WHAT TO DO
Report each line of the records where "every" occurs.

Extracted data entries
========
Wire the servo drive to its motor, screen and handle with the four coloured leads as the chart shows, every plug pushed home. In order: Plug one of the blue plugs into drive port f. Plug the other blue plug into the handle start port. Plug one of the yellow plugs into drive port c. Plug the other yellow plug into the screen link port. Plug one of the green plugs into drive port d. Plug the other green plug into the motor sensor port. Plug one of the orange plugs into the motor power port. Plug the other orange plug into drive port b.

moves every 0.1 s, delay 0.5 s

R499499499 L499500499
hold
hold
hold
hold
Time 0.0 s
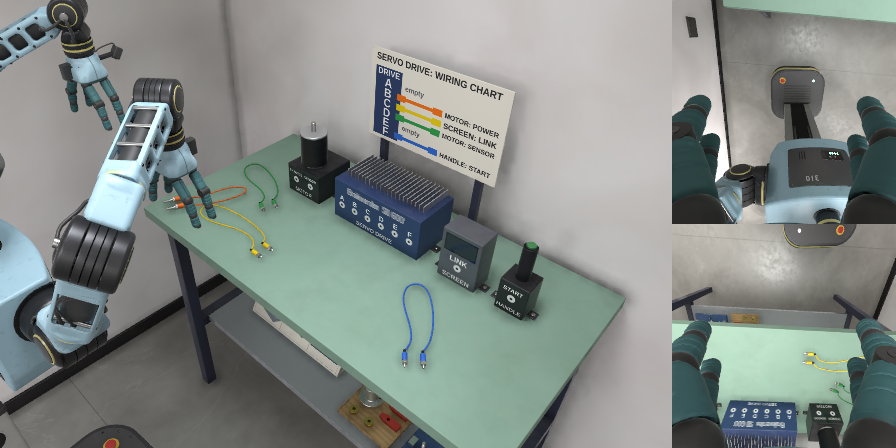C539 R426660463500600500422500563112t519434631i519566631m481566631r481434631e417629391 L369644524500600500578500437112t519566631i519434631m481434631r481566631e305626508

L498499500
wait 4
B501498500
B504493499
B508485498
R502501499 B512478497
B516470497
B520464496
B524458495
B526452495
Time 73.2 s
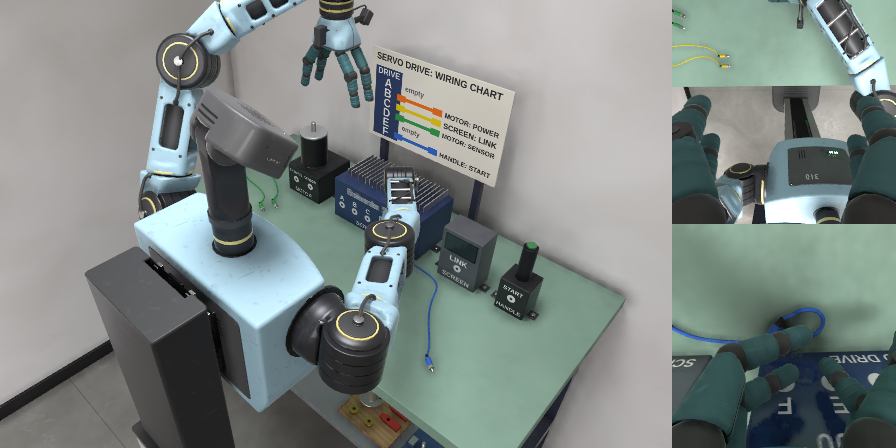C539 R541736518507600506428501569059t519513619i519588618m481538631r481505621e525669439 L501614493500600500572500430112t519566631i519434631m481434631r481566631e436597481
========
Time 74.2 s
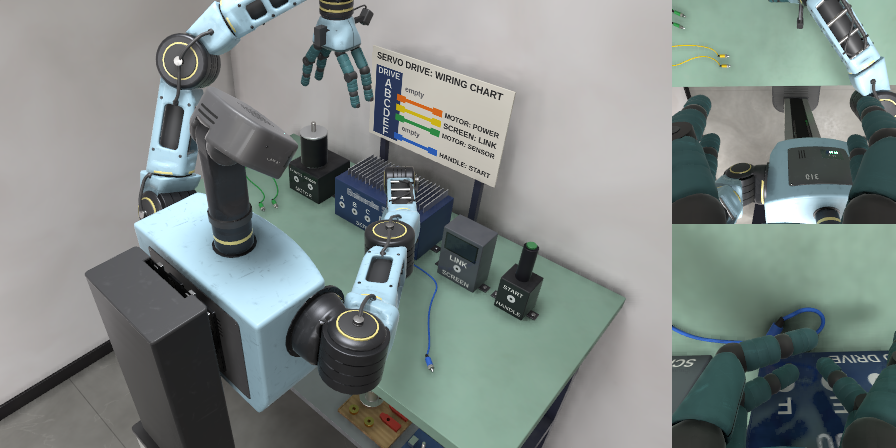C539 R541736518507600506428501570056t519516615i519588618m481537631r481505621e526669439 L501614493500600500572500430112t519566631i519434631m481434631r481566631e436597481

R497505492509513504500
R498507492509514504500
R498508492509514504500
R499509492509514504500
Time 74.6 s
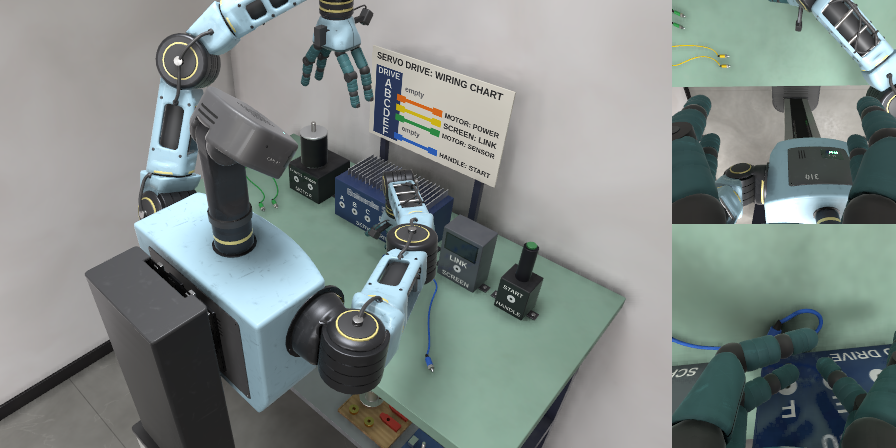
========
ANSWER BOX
Wire the servo drive to its motor, screen and handle with the four coloured leads as the chart shows, every plug pushed home. In order: Plug one of the blue plugs into drive port f. Plug the other blue plug into the handle start port. Plug one of the yellow plugs into drive port c. Plug the other yellow plug into the screen link port. Plug one of the green plugs into drive port d. Plug the other green plug into the motor sensor port. Plug one of the orange plugs into the motor power port. Plug the other orange plug into drive port b.
moves every 0.1 s, delay 0.5 s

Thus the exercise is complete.